Ancak diğer yanda da İstanbul ve Ankara büyükşehir belediyelerinin muhalefette kalmasının seçmenimizin moral ve yaşam dengeleri açısından büyük bir katkı sağladığı aşikar olduğu gibi, iktidarın da ülkenin üzerinde kurduğu baskı rejiminde gücünü zayıflattığı bir gerçektir.
Ayrıca İstanbul Büyükşehir Belediye Başkanı’mız Sn. Ekrem İmamoğlu ve Ankara Büyükşehir Belediye Başkanı’mız Sn. Mansur Yavaş’ın iktidarın tüm engelleme çabalarına rağmen son derece başarılı belediyecilik faaliyetleri gösterdiği iki şehrimizin sakinlerinin de malumudur.
Hatta bu sevgi kendi şehirlerini aşmış ve bu yüzdendir ki Sn. İmamoğlu ve Sn. Yavaş partimizin girişimleri ile 2023 Genel Seçimlerinde milletimize icraatçi Cumhurbaşkanı Yardımcısı adayı olarak gösterilmiştir.
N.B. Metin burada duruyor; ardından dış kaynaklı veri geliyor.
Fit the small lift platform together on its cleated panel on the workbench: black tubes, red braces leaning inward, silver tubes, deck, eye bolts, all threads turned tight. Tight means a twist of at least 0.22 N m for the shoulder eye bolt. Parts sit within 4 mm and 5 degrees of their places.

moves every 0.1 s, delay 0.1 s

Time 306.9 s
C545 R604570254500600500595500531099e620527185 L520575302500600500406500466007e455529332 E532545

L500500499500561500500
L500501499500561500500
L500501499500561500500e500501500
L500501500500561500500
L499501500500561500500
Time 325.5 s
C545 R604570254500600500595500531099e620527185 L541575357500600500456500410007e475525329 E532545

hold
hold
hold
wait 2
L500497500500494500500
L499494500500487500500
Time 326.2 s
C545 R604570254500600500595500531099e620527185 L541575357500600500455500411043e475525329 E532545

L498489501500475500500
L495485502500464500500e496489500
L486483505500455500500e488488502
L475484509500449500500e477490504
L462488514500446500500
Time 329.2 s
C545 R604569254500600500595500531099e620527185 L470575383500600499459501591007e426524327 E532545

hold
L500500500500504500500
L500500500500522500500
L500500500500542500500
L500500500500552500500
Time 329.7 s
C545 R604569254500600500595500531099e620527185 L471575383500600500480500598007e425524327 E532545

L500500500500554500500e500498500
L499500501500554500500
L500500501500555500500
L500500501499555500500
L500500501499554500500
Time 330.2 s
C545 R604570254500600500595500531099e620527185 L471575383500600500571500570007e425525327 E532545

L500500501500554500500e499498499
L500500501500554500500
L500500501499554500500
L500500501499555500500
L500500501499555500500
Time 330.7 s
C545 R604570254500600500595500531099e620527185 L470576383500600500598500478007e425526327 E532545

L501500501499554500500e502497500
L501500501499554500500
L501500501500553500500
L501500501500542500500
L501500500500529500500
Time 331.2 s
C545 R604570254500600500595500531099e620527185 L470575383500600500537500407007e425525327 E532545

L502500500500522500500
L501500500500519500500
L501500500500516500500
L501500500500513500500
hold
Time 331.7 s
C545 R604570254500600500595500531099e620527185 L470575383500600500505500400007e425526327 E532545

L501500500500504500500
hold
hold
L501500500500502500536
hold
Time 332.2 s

Ancak “2024 yerel seçimlerinde” aday çıkarma kapsamına tüm illerin alınması ısrarı maalesef İstanbul ve Ankara’nın muhalefette kalmasını riske atmakta ve son dönemde Anayasa hususunda bilinçli olarak yaratılan büyük devlet krizini de göz önüne bulundurduğumuzda hukuk tanımaz AKP rejimi için yeni fırsatlar doğurmaktadır.
Bu çerçevede, İYİ Parti’ye katıldığım günden bu yana hedefi yirmi bir yıldır devam eden bu iktidarı değiştirmek olan, ülkemizde yeniden demokrasi ve hukuk devletinin sağlanmasını amaçlayan bir siyasetçi, bir hoca ve bir hukukçu olarak mevcut kazanımların riske atılmasını kabul etmem mümkün değildir.
İfade etmek isterim ki bütün olanlara rağmen dürüstlüğün, şeffaflığın, vatan ve millet sevgisinin hala siyasette geçer akçe olduğuna ve olması gerektiğine inancımı sürdürmekteyim. Tüm bu anlattıklarım doğrultusunda İYİ Parti’mizden bugün itibariyle istifa ediyor ve ayrılıyorum.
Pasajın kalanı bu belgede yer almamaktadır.